Witze und Popoklopfer

Matthias Hartmann wird von alten Vorwürfen eingeholt

von Heinz Sichrovsky © Bild: NEWS

Um Missverständnissen vorzubeugen: Ich unterstelle keinem der 60 Burgtheater-Bediensteten, die sich per offenem Brief gegen den 2014 entlassenen Direktor Matthias Hartmann gewandt haben, unlautere Absichten. Gewiss nicht den (auffallend wenigen) unterzeichnenden Schauspielern von Rang: Dass sie einem großteils von Angehörigen des nicht künstlerischen Personals getragenen Manifest Gewicht verleihen, ist ehrenwert. Auch dritten Ensemblegrößen, die sich nun in Medien zu Wort melden, spreche ich die Lauterkeit nicht ab; und auch nicht jenen Unterzeichnern, die der seit vier Jahren abwesende Hartmann nicht einmal namentlich kennt.

Was hat der Alt-Direktor eigentlich begangen? Er hat vor fünf Jahren auf der Probe einen unanständigen Witz erzählt, den ihm zuvor eine berühmte Schauspielerin anvertraute. Auch hat er Ensemblemitgliedern (Frauen und Männern) beim "Toi, toi, toi"-Sagen vor der Premiere auf die Kehrseite geklopft. Ob man mit Beschuldigungen von solcher Wucht der Metoo-Debatte Gutes erweist, bliebe zu überprüfen. Auch soll Hartmann ein repressives, autoritäres Betriebsklima erzeugt haben. Das stimmt vermutlich, aber das Mitbestimmungstheater hat sich schon anno 1968 als nicht praktikabel erwiesen. Und sehr vielen großen Intendanten wäre diesbezüglich Gravierenderes vorzuwerfen als Hartmann.

Dass sich nun der Münchner Opernintendant Klaus Bachler als Branchenpazifist zu Wort meldet und seinem ungeliebten Burgtheater-Nachfolger rüden Führungsstil vorwirft, gefällt mir noch weniger. Denn Bachler hat als nicht inszenierender Manager leicht säuseln: Hartmann fertigte an der "Burg" 13 beim Publikum sehr erfolgreiche Inszenierungen, und Regieführen hat mit Harmonie nichts zu tun. Gert Voss und der Regisseur Peter Zadek, die gemeinsam Geschichte schrieben, wären mehrfach gegeneinander fast handgreiflich geworden, auch Peymann ist ein harter, kompromissloser Arbeiter.

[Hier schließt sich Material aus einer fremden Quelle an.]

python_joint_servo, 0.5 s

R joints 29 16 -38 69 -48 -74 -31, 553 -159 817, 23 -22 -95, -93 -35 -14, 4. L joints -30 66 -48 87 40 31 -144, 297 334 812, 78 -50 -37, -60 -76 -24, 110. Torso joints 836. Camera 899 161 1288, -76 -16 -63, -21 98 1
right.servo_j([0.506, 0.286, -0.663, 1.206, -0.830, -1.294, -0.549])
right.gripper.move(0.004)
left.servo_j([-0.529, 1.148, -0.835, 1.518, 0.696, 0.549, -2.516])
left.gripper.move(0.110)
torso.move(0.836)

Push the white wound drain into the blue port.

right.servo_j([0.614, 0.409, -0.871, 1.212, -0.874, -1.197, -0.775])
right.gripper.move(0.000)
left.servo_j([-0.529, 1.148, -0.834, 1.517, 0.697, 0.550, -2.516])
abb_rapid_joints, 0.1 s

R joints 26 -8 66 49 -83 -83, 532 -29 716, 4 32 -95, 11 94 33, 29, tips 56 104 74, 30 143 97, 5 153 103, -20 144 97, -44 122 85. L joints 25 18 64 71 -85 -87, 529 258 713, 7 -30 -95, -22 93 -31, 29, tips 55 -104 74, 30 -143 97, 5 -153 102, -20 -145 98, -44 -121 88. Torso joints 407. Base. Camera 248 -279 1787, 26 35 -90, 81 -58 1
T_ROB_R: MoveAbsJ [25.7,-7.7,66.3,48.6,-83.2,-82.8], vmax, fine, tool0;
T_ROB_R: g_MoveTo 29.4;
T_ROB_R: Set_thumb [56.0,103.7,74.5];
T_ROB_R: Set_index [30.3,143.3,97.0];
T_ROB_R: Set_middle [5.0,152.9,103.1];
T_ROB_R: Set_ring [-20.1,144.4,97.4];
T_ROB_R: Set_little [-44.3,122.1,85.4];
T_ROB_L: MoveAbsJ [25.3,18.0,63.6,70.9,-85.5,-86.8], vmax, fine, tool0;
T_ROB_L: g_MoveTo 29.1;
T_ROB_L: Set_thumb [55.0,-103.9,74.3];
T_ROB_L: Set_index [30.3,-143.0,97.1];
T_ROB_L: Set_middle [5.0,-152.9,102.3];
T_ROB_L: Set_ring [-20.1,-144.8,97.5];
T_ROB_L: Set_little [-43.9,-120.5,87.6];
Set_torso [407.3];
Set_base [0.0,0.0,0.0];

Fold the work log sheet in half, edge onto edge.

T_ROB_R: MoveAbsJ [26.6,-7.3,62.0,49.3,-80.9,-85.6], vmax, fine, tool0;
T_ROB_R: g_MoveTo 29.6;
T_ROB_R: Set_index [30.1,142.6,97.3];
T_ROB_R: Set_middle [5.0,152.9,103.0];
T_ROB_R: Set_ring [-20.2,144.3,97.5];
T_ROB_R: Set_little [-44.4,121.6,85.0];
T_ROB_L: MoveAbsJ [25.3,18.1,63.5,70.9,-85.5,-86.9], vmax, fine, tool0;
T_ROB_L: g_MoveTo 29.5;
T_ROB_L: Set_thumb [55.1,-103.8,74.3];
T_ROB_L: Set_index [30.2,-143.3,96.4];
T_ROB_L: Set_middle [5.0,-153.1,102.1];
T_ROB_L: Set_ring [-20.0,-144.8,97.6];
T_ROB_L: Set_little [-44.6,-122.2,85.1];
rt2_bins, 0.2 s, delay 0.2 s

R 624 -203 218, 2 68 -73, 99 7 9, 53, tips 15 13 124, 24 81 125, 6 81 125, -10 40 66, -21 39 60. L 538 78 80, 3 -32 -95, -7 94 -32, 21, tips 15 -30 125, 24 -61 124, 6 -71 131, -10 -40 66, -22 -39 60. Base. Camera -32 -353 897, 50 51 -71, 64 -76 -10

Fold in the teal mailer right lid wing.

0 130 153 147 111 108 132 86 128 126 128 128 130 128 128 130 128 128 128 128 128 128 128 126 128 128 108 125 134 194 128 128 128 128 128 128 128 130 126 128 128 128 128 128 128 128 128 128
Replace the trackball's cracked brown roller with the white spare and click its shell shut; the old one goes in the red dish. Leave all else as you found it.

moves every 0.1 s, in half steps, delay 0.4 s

Bemerkenswert jedenfalls ist der Zeitpunkt der Veröffentlichung des Briefes. Hartmann wurde 2014 wegen mutmaßlicher Malversationen seiner Co-Geschäftsführerin Silvia Stantejsky entlassen. Nun hat vor Kurzem die Staatsanwaltschaft die Ermittlungen gegen ihn in den wichtigsten Punkten eingestellt: Der künstlerische Direktor konnte nicht erkennen, was sogar der Wirtschaftsprüfungsfirma entgangen war.

Also könnten nun Hartmanns Schadenersatzforderungen schlagend werden. Die sind zwar geringer als vermutet, denn sie beziehen sich nur auf die wenigen Monate, in denen Hartmann kein Einkommen hatte (er entwickelt jetzt weltweite Projekte für Dietrich Mateschitz). Aber dennoch strebt man seitens der Bundestheater einen Vergleich an. In solchen Fällen ist es üblich, dem Geschädigten Regiearbeiten anzubieten. Das aber soll an der fast lückenlosen Weigerung der Schauspieler scheitern, an einer solchen Produktion mitzuwirken. Weil ihnen Hartmann auf den Popo klopfen könnte? Mitnichten. Im Herbst 2019 tritt Martin Kušej als Burgtheater-Direktor an, Hartmanns erklärter Branchenfeind, von dem befürchtet wird, er werde den Großteil des Ensembles kündigen. Sich jetzt mit Hartmann in einer Produktion blicken zu lassen, wäre ein Selbstmordkommando.

Der offene Brief ging übrigens am Tag vor der europaweit beachteten Premiere des David-Bowie- Musicals "Lazarus" in Düsseldorf an die Öffentlichkeit. Hartmann hat inszeniert, das Resultat überzeugte Publikum und Kritik wesentlich mehr als der Brief.